Para Mi is treated to an array of interludes and instrumentals which display the ambition that the other tracks should have shared. The droll, stunted synth-riff in the third act - in place of where a guitar would lie if this was an infinitely less interesting track – is reminiscent of the kind of humour Cuco showed he was capable of in last year’s deliciously witty “CR-V”. “Best Friend” is an exception: a playful concoction of infectious bossa nova instrumentation, switching up the tempo with hip-hop beats. He has at his fingertips a wealth of influences he can draw on: the rock en español and Spanish-language bolero music from his parents the Chicano rap bequeathed from his uncles the psychedelic rock and trap music of his high school friends – and yet, he seems to bypass their most rewarding aspects on the album. While Para Mi fills the Cuco remit of synth-drenched relational eulogies, it fails to fulfil the experimentation Banos promised.
FAR AWAY FROM HOME CUCO FULL
Translating to “For Me”, Banos explains, “Para Mi represents everything I’ve learned so far - but grown up and matured the full picture of me as an artist and where I am today creatively.” The title is fitting: a reclamation of his music as a teenager who went to a gig one day, and never came home. Para Mi is Cuco’s long-awaited debut album, after a smattering of mixtapes and EPs that have established his sonic signature. Perhaps for the first time, Latina girls have found a heartthrob in the nerdy, non-threatening 21-year-old – someone whose songs they can sway to in Spanglish. He is the catalyst of Latinx music breaking into the mainstream: a promise of attainable success for kids from similarly marginalised surroundings.

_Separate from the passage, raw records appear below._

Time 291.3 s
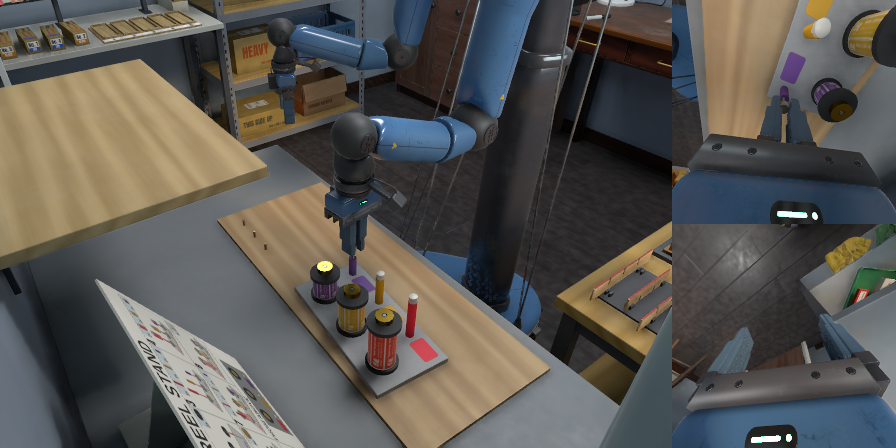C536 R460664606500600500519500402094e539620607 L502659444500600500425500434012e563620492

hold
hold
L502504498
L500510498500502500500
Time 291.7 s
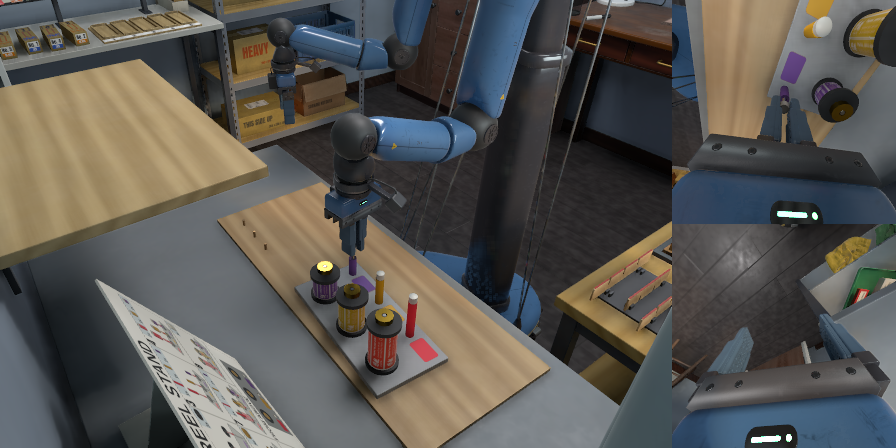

While he belongs to the vanguard of bedroom pop artists in the league of Billie Eilish and Clairo, all reaching meteoric heights from viral videos, Cuco is far more than that: as a self-identified first-generation Chicano artist, he wears his heart masted to his sleeve in both English and Spanish. Unlike poster-boys of the past, rather than being reared under the hothouse lights of the ‘star-factory’, Cuco marks the rise of a new strain of artist: self-taught, self-producing and bred on the creatively fertile ground of the internet. His lovelorn ballads, sprinkled with synth and psychedelia, are what we scrawled in mad passions as teenagers in our diaries, blushingly shoving our innermost feelings to the bottom of a sock drawer.

Omar Banos’ ideas of love, therefore, were bound to be lofty - his emergence in 2016, with the release of his mixtape Wannabewithu, was founded upon it. He falls - like we all do, for the first time - in and out of love with whiplash-inducing force, tangled up in a trap of love and hate without being sure of the difference.